There are a few different ways that the plugin interacts with chunks:

Whitelisting/blacklisting

If either chunks or excludeChunks is passed in as a parameter when constructing the plugin, then those values are used as a whitelist/blacklist when constructing the precache manifest. (This parameter naming seems to be a convention for webpack plugins.)

  • If chunks is provided, then only assets that are associated with those named chunks will be included in the precache manifest.
  • If excludeChunks is provided, then assets associated with those named chunks will be excluded from the precache manifest.

Custom bundle of Workbox runtime code

If importWorkboxFrom is set to the name of a chunk, then it will be assumed that that chunk name corresponds to a custom bundle of the Workbox runtime code. The assets associated with that bundle will be automatically added to importScripts, and the chunk's name will be added to excludeChunks (since the files added to a service worker via importScripts should not be included in the precache manifest).

assets

What's an asset?

An asset is a mapping of a file path to some metadata about the file, like it's contents (exposed via the .source() function) and its length (exposed via the .size() function).

Each file that ends up in the output directory after a webpack build completes has a corresponding entry in the compilation's assets.

An asset may or may not be associated with a chunk. For instance, plugins can create their own assets and inject them into the build pipeline without creating a corresponding chunk. (The workbox-webpack-plugin does this, in fact, by creating two assets: one for the precache manifest file, and the other for the generated service worker file.)

How does the workbox-webpack-plugin deal with assets?

In general, the plugin will create an entry in the precache manifest for each asset that belongs to the current compilation, regardless of whether the asset is associated with a chunk or not.

The exception to this rule is that when chunks or excludeChunks is set, the plugin will use those values as a whitelist/blacklist, and include/exclude assets based on their association with the named chunks.

There is currently no support for filtering assets based on their file names, but that is functionality we should think about adding. (See https://github.com/GoogleChrome/workbox/issues/935.)

Open questions/areas for improvement

asset => chunk mapping

As far as I can tell, the asset metadata exposed in the compilation object doesn't include a mapping of which chunk (if any) was responsible for creating an asset. Because we need that information to whitelist/blacklist based on chunk names, we attempt to derive that information by looping through a compilation's chunks and building up a list of the files associated with each:

const mapping = {};
for (const chunk of chunks) {
  for (const file of chunk.files) {
    mapping[file] = {
      chunkName: chunk.name,
      hash: chunk.renderedHash,
    };
  }
}

Is there a preferred/more reliable way of getting this information?
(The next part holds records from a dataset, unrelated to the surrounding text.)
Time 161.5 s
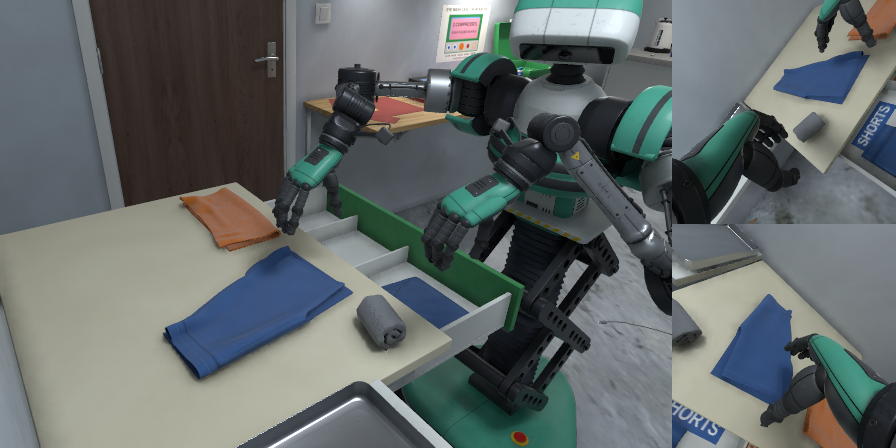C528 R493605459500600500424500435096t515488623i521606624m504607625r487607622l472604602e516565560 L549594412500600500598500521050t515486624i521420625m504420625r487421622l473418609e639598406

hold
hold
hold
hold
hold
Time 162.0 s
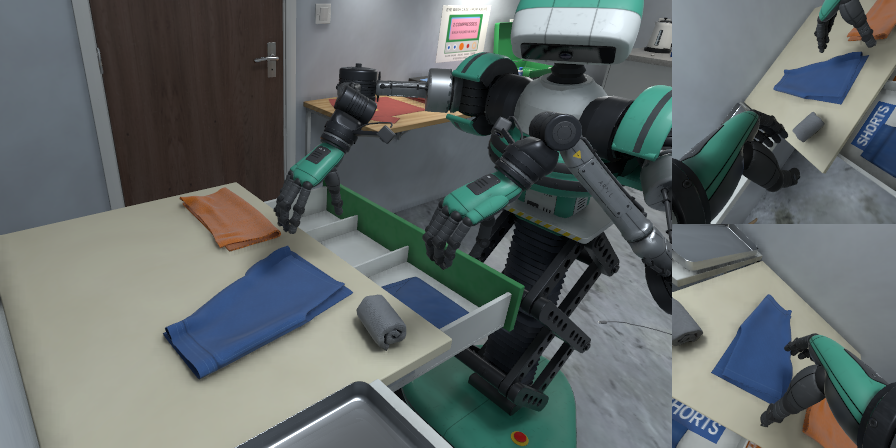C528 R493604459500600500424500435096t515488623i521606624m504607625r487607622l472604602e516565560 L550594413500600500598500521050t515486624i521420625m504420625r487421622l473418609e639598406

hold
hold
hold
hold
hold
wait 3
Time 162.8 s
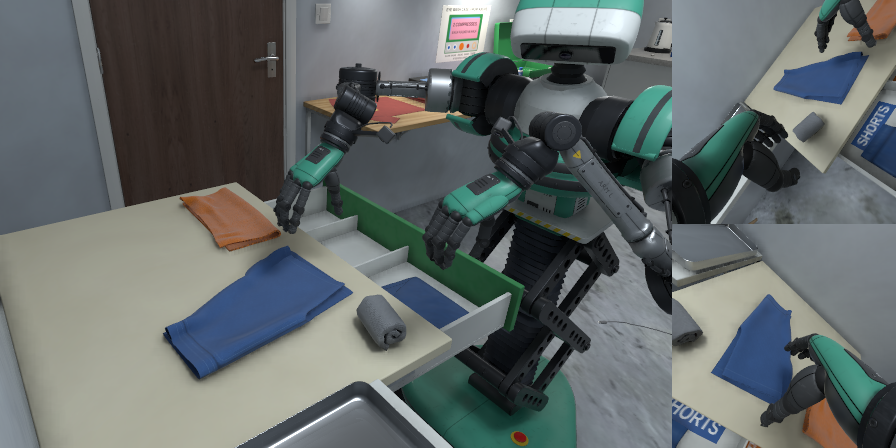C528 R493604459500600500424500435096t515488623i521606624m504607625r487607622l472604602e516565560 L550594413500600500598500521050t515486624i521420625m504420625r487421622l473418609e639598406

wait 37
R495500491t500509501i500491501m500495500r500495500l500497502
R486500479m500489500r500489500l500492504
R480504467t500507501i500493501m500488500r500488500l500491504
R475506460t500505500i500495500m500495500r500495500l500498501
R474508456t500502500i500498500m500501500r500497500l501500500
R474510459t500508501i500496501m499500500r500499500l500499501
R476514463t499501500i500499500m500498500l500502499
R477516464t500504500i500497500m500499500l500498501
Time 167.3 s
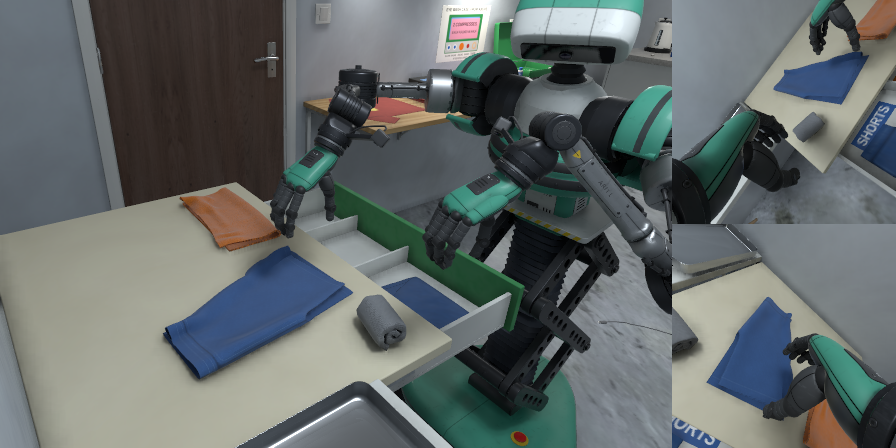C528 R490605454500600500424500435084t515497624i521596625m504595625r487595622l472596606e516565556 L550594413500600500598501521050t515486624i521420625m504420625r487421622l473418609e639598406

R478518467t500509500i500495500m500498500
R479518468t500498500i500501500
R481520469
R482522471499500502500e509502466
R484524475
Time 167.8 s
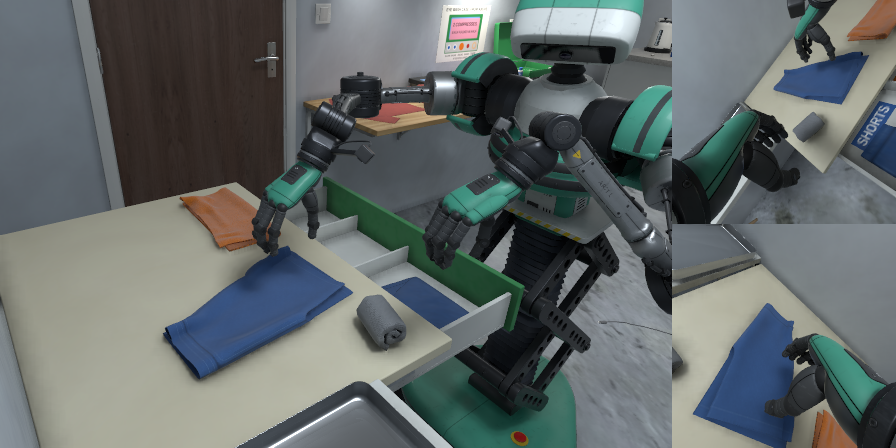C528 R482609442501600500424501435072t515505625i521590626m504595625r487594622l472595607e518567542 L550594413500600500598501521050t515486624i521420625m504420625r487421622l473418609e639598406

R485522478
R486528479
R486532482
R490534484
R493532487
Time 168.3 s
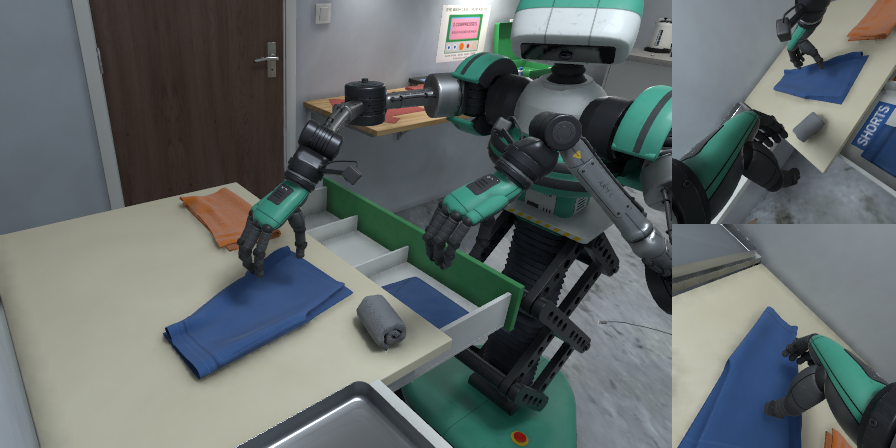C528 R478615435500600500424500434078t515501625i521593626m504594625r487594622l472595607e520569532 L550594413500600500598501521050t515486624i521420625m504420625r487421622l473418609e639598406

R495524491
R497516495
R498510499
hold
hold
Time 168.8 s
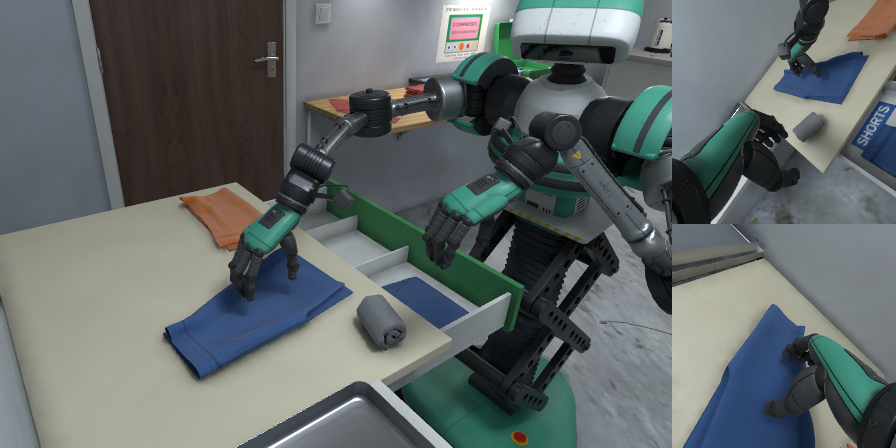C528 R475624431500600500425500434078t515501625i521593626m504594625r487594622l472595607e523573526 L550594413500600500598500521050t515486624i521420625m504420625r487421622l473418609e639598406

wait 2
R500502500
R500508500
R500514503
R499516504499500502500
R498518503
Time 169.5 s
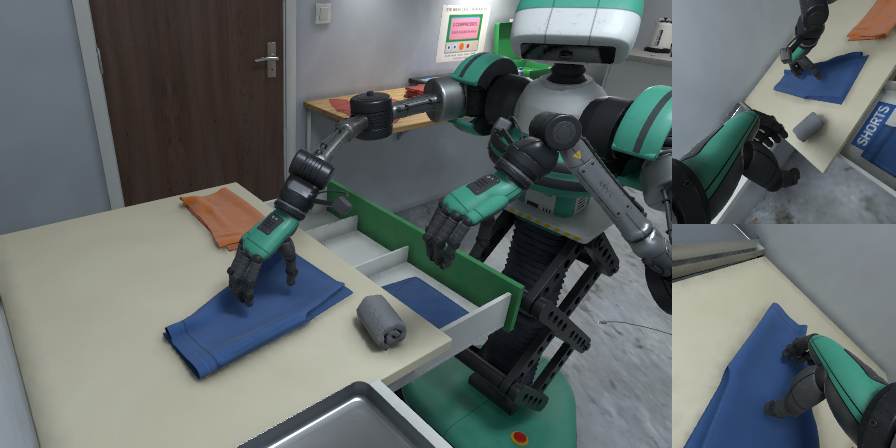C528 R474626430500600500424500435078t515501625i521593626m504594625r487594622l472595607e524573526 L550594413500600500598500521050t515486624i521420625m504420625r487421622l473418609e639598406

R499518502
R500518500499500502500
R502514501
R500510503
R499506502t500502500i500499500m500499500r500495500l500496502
Identifying assets that include hashes in their filenames

For efficiency's sake, we want to be able to identify assets that already have hashes in their filenames so that we could exclude them from the cache-busting that workbox-precaching performs by default when populating the cache.

I am not aware of any way to determine whether an asset has a filename that includes a hash, so we try to guess at it by doing some matching against the hashes we "know" about:

function getKnownHashesFromAssets(assetMetadata) {
  const knownHashes = new Set();
  for (const metadata of Object.values(assetMetadata)) {
    knownHashes.add(metadata.hash);
  }
  return knownHashes;
}

const knownHashes = [
  compilation.hash,
  compilation.fullHash,
  ...getKnownHashesFromAssets(filteredAssetMetadata),
].filter((hash) => !!hash);

It's unlikely that this would lead to a false-positive, where we think an asset includes a hash but it actually doesn't, but it's definitely likely to lead to false-negatives, where we end up cache-busting an asset that already includes a hash in its URL. (See https://github.com/GoogleChrome/workbox/issues/1102.)

This is captured at https://stackoverflow.com/questions/47658134 if anyone has ideas.